By David N. Leff

Are the protein engineers who whittle down monoclonal antibodies to leaner, meaner, high-performance fragments painting themselves into corners?

In one corner: Many of the truncated antibodies under development are missing the Fc protein region that adorns complete, natural antibodies. This is a real loss, because the Fc portion is what sets off the immune system's effector functions its two prime weapons against infection -- namely, the complement cascade and phagocytes/monocytes.

Complement terminates cells by punching holes in their walls; phagocytes by engulfing and digesting them, and clearing their corpses from the circulation.
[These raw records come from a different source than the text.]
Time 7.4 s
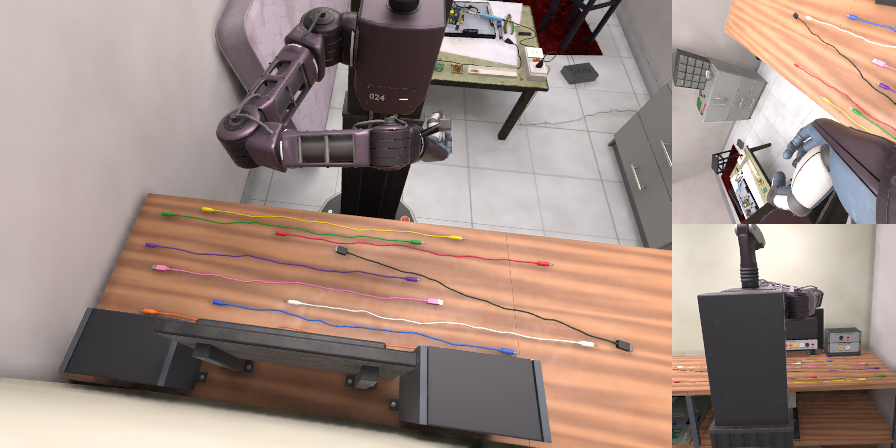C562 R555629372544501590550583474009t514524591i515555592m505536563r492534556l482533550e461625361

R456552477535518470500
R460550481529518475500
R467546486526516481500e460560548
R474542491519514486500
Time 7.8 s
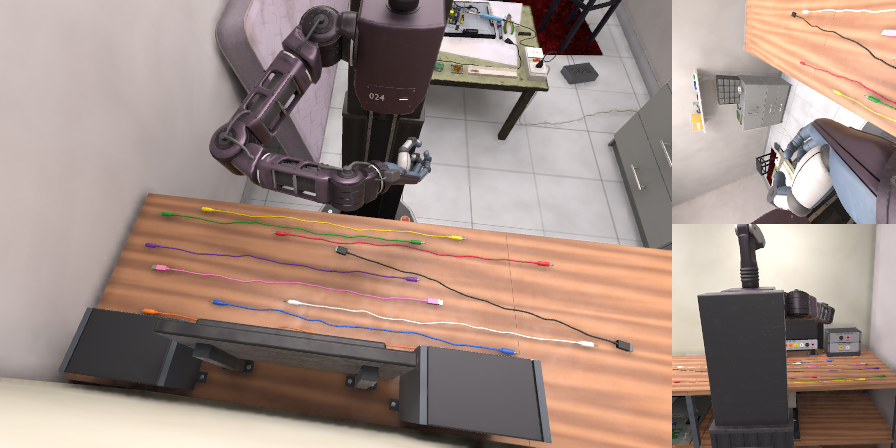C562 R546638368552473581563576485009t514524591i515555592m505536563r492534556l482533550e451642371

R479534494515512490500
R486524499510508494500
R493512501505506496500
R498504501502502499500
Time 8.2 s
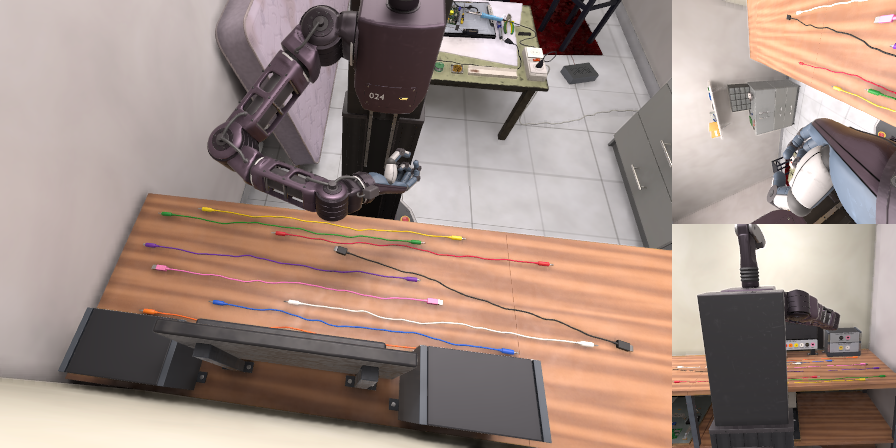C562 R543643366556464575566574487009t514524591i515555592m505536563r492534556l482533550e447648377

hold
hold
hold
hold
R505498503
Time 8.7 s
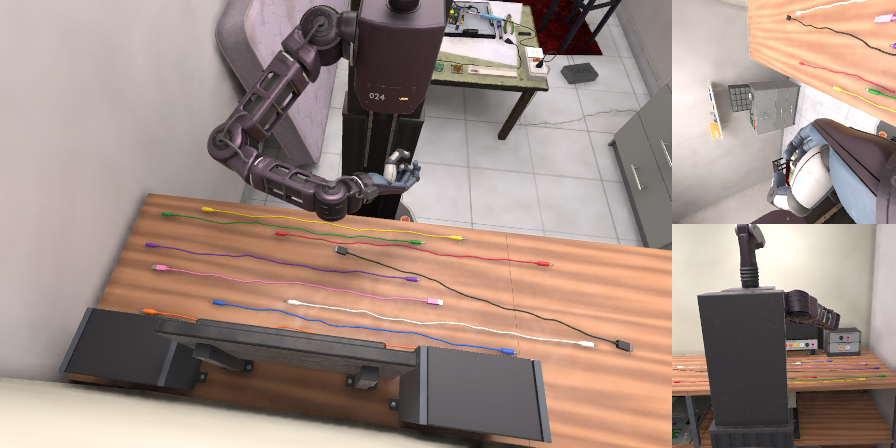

A second corner is the absence of glycosylation in engineered fragments.

Bacterial fermentation is an increasingly important method for generating antibodies, but bacterial expression requires that the Fc region be glycosylated before it can interact with its complement or cellular receptors.

The Fc receptor triggers processes such as the phagocytosis of target cells. "Say you have a virus or bacterium that's been decorated by antibodies," explained molecular biologist Greg Winter. "Its Fc portion is recognized by Fc receptors on the phagocytes. They bind, engulf and digest those targets."

A third corner, of vital concern in immunotherapy, is keeping antibodies in the bloodstream on the job. "One of the problems in dealing with fragments," Winter told BioWorld Today, "is that these tend to get lost very quickly from the serum compared to complete antibodies, which survive much longer."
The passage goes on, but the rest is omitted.